Campaign Seeks to Raise Awareness of Current Guantanamo Bay Prisoners

41 men are still held at America’s Guantanamo Bay Detention Center without trial and subject to torture

Annie Windholz
3 min readMay 28, 2017

Facing the potential of lifetimes of detention, almost 800 people have been subjected to torture and imprisonment without trial in America’s Detention Center in Guantánamo Bay, Cuba (also known as Guantanamo or Gitmo). Today 41 prisoners remain in Guantanamo, though 5 of these prisoners have been cleared for release by the US government through a review board consisting of the CIA, FBI, DOD, DOJ and the State Department. In 2017, Trump halted all transfers from the prison upon taking office.

History of Gitmo

Guantanamo Bay has been in operation for 15 years and was put in place by the president George W. Bush’s administration during the War on Terror. The detention center functions as a holding place and torture center run by the U.S. that is not held accountable by American law since the facility is outside the U.S. borders. Guantanamo Bay is seen by advocacy group Amnesty International and much of the world as a violation of human rights, and a violation on the International Geneva Convention pertaining to torture.
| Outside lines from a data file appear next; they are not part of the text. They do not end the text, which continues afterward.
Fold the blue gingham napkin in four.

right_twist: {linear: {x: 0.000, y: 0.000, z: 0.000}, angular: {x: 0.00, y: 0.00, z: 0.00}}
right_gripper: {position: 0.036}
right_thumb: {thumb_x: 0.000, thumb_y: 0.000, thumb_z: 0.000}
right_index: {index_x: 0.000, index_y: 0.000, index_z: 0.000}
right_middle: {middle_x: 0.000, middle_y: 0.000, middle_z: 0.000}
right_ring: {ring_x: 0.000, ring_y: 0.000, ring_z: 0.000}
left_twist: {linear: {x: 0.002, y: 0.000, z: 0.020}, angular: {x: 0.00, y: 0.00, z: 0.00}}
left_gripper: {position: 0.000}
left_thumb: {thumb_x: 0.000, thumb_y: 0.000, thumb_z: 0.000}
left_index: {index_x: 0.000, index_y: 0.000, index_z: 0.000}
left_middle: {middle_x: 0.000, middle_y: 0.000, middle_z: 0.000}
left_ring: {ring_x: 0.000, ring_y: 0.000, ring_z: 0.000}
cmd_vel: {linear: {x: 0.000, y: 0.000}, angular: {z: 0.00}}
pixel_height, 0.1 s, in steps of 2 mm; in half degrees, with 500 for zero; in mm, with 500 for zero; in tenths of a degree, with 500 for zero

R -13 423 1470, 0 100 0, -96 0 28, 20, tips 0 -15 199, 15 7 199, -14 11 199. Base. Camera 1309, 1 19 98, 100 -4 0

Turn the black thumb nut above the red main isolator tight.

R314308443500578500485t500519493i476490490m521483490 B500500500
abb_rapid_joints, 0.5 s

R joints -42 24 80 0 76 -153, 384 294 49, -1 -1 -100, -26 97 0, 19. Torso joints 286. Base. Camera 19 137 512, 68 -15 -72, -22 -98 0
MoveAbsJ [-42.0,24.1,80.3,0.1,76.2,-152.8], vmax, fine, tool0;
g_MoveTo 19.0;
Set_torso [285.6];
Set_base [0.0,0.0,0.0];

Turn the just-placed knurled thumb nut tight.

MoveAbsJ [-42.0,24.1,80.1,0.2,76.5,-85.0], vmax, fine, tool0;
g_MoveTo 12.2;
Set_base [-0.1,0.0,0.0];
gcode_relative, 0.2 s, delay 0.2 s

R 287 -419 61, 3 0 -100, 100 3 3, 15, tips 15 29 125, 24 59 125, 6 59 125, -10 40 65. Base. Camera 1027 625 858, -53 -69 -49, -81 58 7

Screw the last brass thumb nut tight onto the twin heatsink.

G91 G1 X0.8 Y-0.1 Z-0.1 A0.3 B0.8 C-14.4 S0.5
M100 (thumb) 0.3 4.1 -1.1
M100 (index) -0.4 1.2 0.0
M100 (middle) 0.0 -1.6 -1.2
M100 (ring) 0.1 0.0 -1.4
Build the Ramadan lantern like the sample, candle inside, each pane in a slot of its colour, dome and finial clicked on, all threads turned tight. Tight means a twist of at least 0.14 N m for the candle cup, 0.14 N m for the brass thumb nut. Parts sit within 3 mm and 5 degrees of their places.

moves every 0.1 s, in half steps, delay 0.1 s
When Barack Obama became president, he promised he would close the detention center. Though he substantially reduced the number of men held at the detention center, Obama was unable to close Guantanamo.

Who’s Inside?

Most of the prisoners have been from the Middle East, or Northern Africa. Many men at Guantanamo are considered “forever prisoners;” they have never been charged with a crime, and might never be. A few of the men are facing charges by the Military Commissions, which is not the same as an American court trial.

The presence of Guantanamo Bay Detention Centerion “feeds a resurgent Islamophobia and politics of fear and hate,” according to Winess Against Torture, a human rights group advocating for the closure of Guantanamo. Far from housing the “worst terrorists,” as Bush initially claimed, Guantanamo holds mostly men who have never been directly connected to any hostility toward the U.S.

On May 26th Witness Against Torture launched a social media campaign to bring awareness to these issues using the hashtag: #foreverhumanbeings. Over the next 41 days the campaign will shed light on each of the men still imprisoned at Guantanamo. On June 23rd there will be an all day vigil at the White House organized by Torture Abolition and Survivors Support Coalition (TASSC).